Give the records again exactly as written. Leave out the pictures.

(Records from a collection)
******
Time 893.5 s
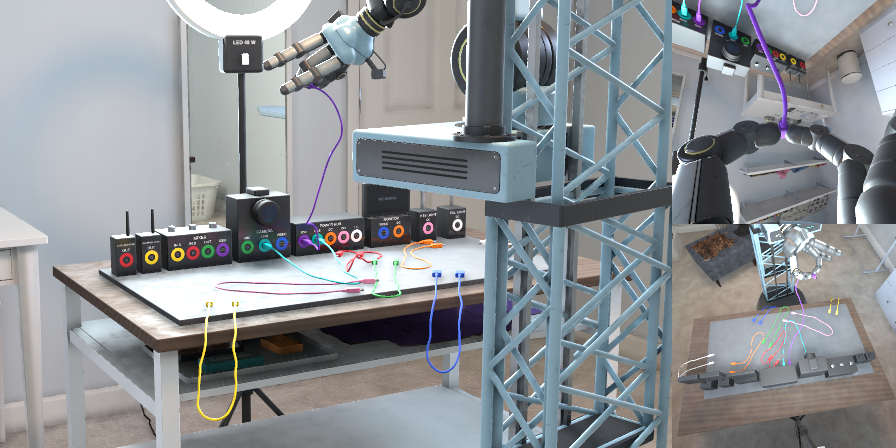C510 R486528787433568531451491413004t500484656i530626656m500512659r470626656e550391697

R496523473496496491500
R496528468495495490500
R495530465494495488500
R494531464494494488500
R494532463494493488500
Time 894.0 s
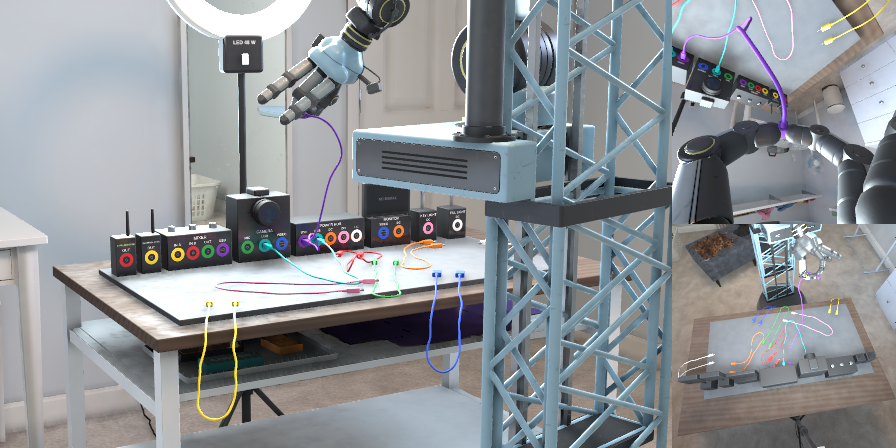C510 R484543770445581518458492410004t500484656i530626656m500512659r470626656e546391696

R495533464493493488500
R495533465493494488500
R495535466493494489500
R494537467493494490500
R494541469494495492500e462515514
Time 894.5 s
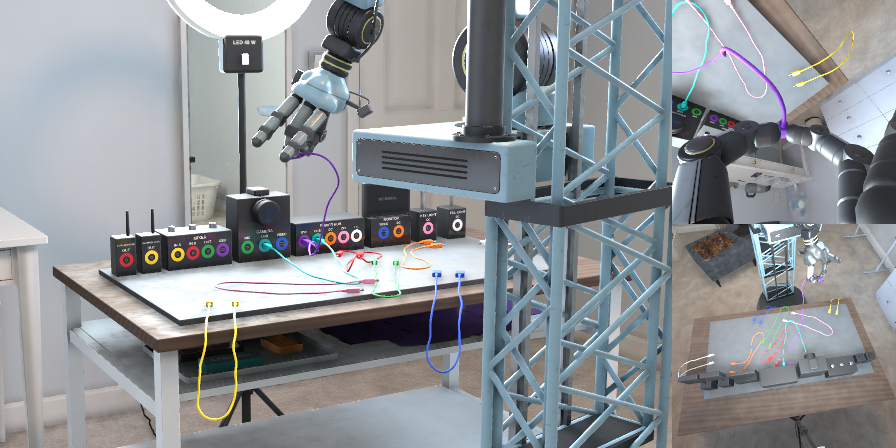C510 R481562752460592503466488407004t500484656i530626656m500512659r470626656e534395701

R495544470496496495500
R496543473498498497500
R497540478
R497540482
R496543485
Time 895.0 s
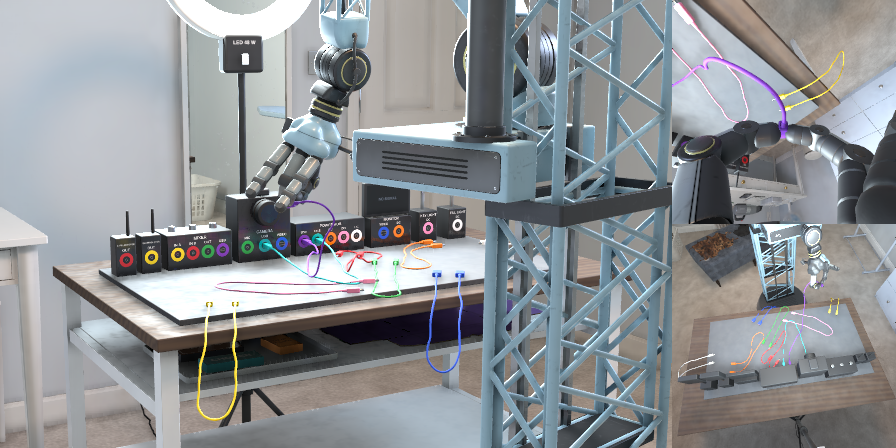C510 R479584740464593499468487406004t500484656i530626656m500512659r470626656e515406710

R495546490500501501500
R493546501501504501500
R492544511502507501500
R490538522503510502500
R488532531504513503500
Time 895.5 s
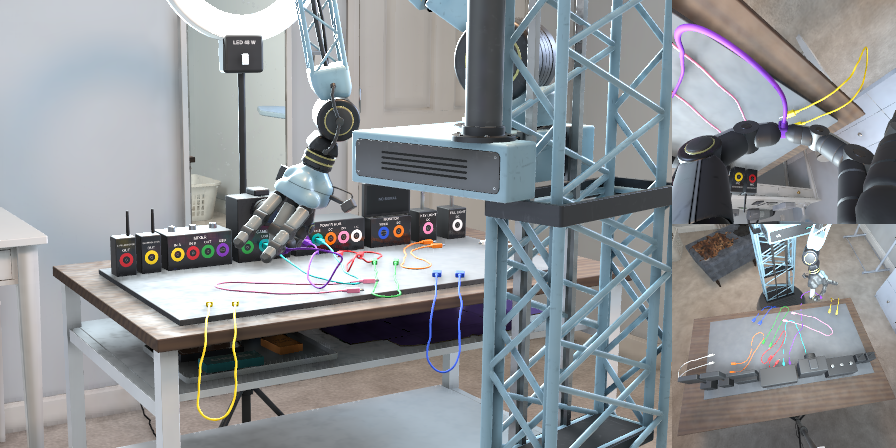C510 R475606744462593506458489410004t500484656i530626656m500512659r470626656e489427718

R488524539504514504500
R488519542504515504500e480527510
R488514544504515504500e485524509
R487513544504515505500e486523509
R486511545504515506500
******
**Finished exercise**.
Time 893.5 s
C510 R486528787433568531451491413004t500484656i530626656m500512659r470626656e550391697

R496523473496496491500
R496528468495495490500
R495530465494495488500
R494531464494494488500
R494532463494493488500
Time 894.0 s
C510 R484543770445581518458492410004t500484656i530626656m500512659r470626656e546391696

R495533464493493488500
R495533465493494488500
R495535466493494489500
R494537467493494490500
R494541469494495492500e462515514
Time 894.5 s
C510 R481562752460592503466488407004t500484656i530626656m500512659r470626656e534395701

R495544470496496495500
R496543473498498497500
R497540478
R497540482
R496543485
Time 895.0 s
C510 R479584740464593499468487406004t500484656i530626656m500512659r470626656e515406710

R495546490500501501500
R493546501501504501500
R492544511502507501500
R490538522503510502500
R488532531504513503500
Time 895.5 s
C510 R475606744462593506458489410004t500484656i530626656m500512659r470626656e489427718

R488524539504514504500
R488519542504515504500e480527510
R488514544504515504500e485524509
R487513544504515505500e486523509
R486511545504515506500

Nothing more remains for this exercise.